For the first time in 3 days, I had a restless sleep and when I could finally sleep, my alarm went off and I saw that it was already 6:30 and I sighed. Doing my morning routine quickly and getting dressed, I walked out of the house even though I still had an hour or so left before school started but I needed to leave my place to clear my head.

I walked until I stopped at a coffee shop and went in. The ding of the bell above the door alerted the cashier of my arrival and she greeted me with a bright smile

"Good morning, welcome to Wolf Tavern, what can I get you this morning?" The bubbly chick asked and I scanned the menus before asking for a large caramel frappuccnino with extra caramel and extra whipped cream and she nodded telling me it'll be done in a few minutes. I took a seat by the large windows and allowed out at the city life. Cars and pedestrians passed by in a flash all getting to work, school or home. Life looked so simple for them. They didn't need to worry about mates or treaties or anything of the sort. I, in a way, envied them. I envied them because they looked so carefree. So happy with their lives while I was here stuck. I was stuck wondering if I even did the right thing in rejecting Bennett or not. Everything around me was crashing down on my shoulders and I didn't know how to fix it.
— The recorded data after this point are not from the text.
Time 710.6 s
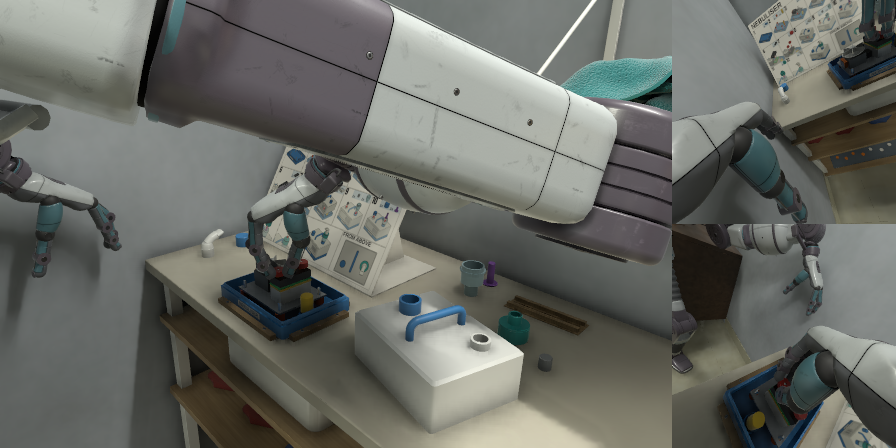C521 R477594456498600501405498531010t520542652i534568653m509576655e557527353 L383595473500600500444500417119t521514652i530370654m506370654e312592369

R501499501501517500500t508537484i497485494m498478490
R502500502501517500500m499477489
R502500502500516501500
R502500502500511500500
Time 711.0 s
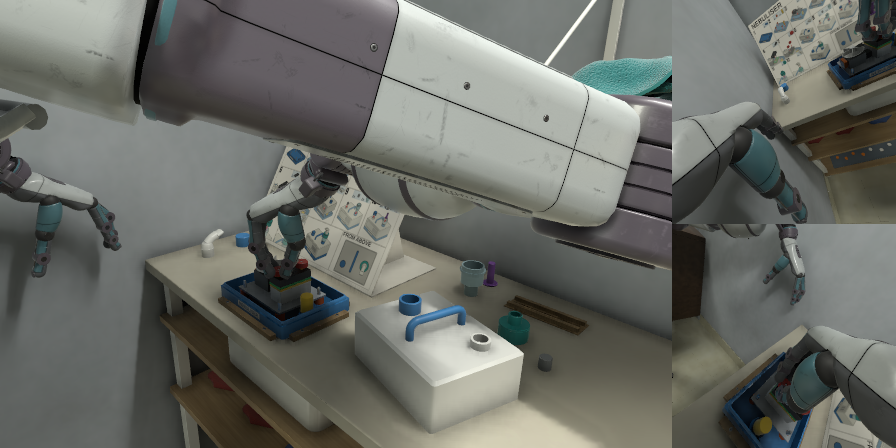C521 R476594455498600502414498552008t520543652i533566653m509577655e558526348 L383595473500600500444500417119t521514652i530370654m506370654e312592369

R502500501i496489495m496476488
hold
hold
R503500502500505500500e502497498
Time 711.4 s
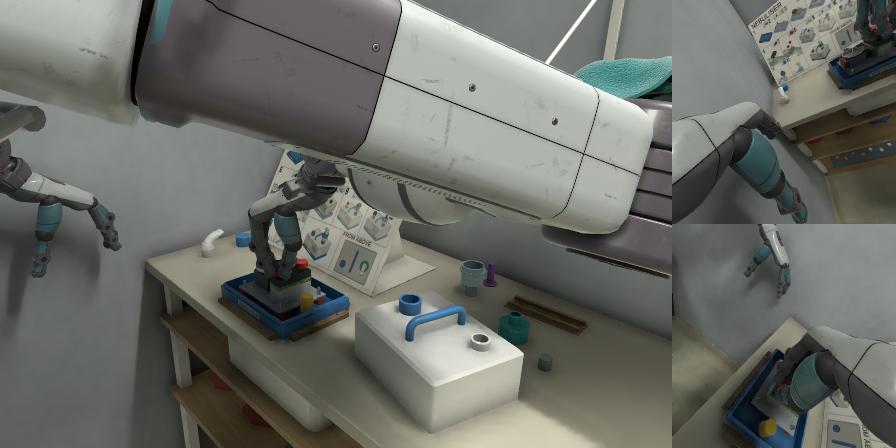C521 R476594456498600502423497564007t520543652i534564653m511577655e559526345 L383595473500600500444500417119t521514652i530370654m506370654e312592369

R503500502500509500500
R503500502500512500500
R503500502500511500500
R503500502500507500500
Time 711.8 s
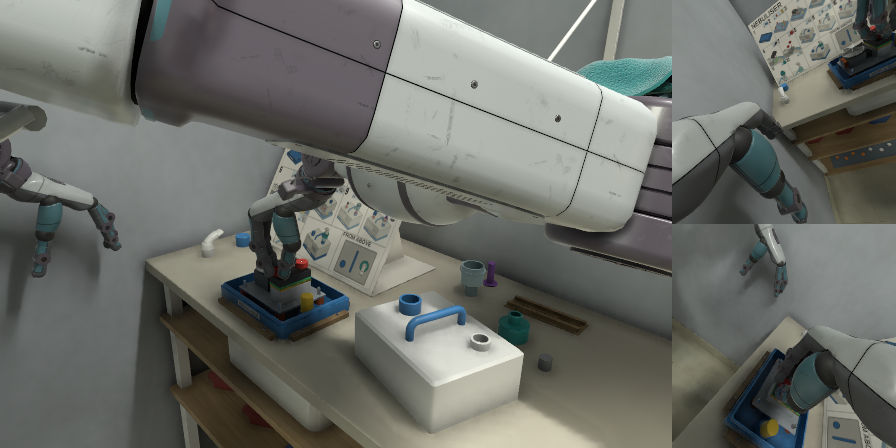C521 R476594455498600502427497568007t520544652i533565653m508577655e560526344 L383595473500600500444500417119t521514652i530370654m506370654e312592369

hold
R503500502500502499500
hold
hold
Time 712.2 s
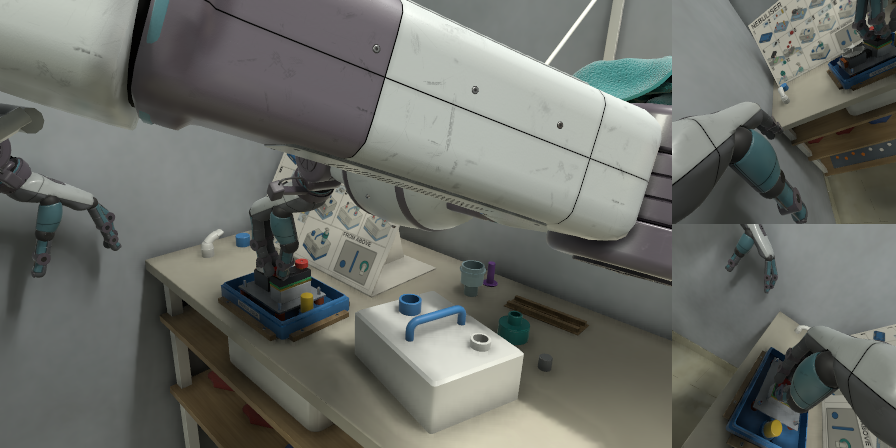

When my drink was called, I went up to the counter and thanked the girl before leaving. I shouldn't be forced to be with someone who I didn't like. It's ridiculous. I'll never accept Bennett as my mate.
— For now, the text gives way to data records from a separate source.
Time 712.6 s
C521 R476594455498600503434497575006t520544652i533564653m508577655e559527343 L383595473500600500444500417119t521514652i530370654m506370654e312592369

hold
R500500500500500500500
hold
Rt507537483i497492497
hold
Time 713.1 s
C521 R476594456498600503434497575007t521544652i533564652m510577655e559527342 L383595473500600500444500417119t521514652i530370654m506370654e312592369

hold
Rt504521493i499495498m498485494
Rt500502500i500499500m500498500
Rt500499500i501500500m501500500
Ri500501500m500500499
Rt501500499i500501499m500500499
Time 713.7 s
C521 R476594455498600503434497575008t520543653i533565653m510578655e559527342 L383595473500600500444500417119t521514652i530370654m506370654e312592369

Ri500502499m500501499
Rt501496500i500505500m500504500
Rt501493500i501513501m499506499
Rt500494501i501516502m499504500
So why does my chest ache when I think of him and the way his eyes filled with tears when I rejected him? Why do I have this constant urge to be by his side and make him happy? What is he doing to me that makes me lose sleep. He's nothing but a nerd and yet I can't help but feel drawn to him. He's so innocent and fragile and small and weak that it makes my blood burn in my veins just thinking of him and how he'll feel with my cock inside him. Fuck, why are my thoughts going there? Shaking my head, I finished my drink and tossed it in a bin before walking inside the school 10 minutes later. What are you doing to me Bennett Savage that I can't help but want to hold and protect you?